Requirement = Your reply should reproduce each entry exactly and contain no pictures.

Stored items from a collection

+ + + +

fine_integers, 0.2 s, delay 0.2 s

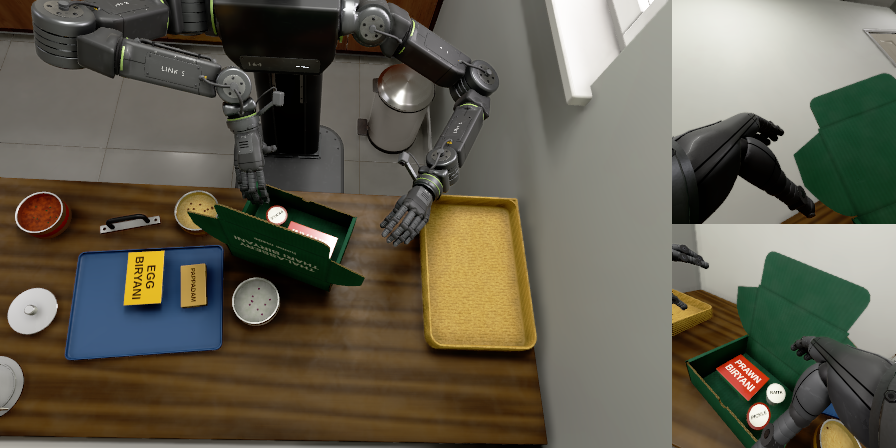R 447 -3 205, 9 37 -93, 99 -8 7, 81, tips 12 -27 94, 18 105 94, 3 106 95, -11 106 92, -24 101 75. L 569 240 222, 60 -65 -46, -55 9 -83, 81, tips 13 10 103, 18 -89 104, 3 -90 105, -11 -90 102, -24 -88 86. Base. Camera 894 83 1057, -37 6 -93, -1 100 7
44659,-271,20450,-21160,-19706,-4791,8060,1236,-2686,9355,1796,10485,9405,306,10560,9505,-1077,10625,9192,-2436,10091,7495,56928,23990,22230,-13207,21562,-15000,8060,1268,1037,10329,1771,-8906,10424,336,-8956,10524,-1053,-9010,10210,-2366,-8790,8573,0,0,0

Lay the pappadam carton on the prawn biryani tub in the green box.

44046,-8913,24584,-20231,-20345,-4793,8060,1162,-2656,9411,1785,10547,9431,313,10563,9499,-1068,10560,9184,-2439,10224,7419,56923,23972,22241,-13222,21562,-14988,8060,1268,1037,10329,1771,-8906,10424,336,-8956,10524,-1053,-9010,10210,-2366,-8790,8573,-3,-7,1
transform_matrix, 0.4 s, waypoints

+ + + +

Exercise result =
fine_integers, 0.2 s, delay 0.2 s

R 447 -3 205, 9 37 -93, 99 -8 7, 81, tips 12 -27 94, 18 105 94, 3 106 95, -11 106 92, -24 101 75. L 569 240 222, 60 -65 -46, -55 9 -83, 81, tips 13 10 103, 18 -89 104, 3 -90 105, -11 -90 102, -24 -88 86. Base. Camera 894 83 1057, -37 6 -93, -1 100 7
44659,-271,20450,-21160,-19706,-4791,8060,1236,-2686,9355,1796,10485,9405,306,10560,9505,-1077,10625,9192,-2436,10091,7495,56928,23990,22230,-13207,21562,-15000,8060,1268,1037,10329,1771,-8906,10424,336,-8956,10524,-1053,-9010,10210,-2366,-8790,8573,0,0,0

Lay the pappadam carton on the prawn biryani tub in the green box.

44046,-8913,24584,-20231,-20345,-4793,8060,1162,-2656,9411,1785,10547,9431,313,10563,9499,-1068,10560,9184,-2439,10224,7419,56923,23972,22241,-13222,21562,-14988,8060,1268,1037,10329,1771,-8906,10424,336,-8956,10524,-1053,-9010,10210,-2366,-8790,8573,-3,-7,1
transform_matrix, 0.4 s, waypoints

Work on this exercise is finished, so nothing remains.